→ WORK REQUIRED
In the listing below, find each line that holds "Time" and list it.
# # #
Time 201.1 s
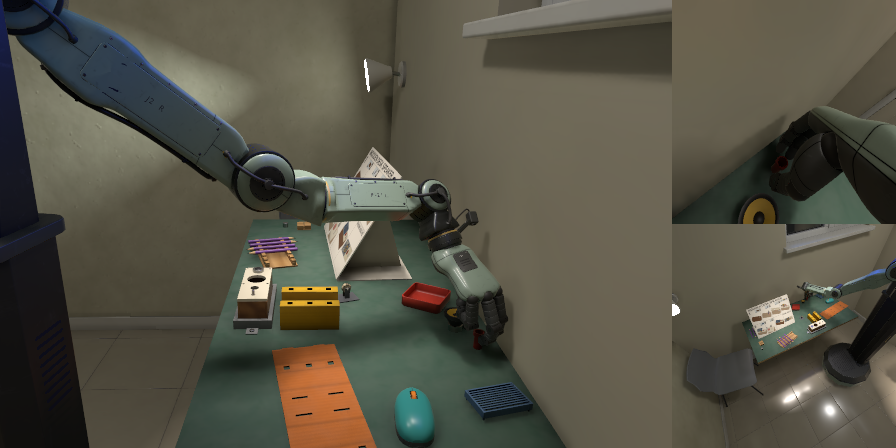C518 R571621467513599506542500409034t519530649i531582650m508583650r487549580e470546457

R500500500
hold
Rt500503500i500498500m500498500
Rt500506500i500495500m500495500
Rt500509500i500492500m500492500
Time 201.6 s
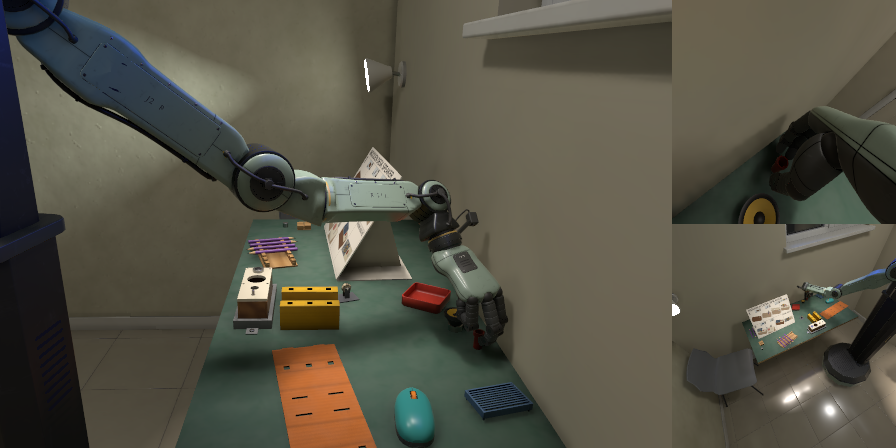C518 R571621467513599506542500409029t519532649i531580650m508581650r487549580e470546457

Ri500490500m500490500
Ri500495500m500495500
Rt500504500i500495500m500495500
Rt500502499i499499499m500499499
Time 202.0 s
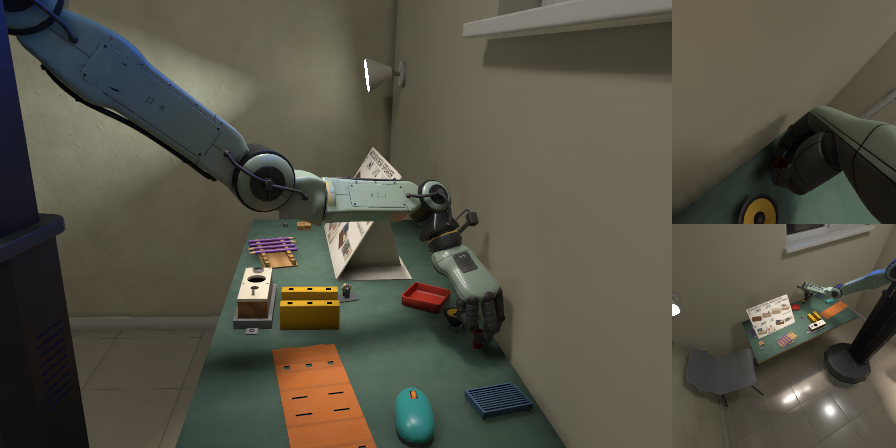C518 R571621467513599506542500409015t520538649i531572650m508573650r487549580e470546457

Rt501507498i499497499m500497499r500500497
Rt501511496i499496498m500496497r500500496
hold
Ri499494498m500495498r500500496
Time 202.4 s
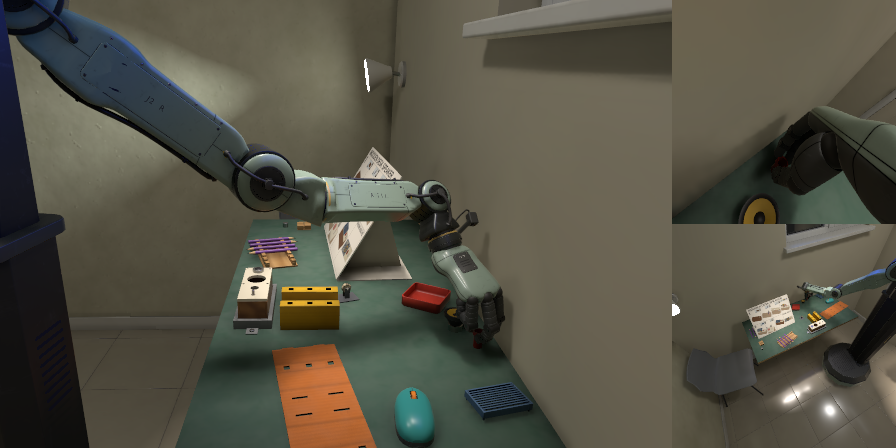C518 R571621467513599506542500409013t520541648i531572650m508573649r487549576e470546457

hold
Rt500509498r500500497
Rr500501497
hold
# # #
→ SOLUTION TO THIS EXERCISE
Time 201.1 s
Time 201.6 s
Time 202.0 s
Time 202.4 s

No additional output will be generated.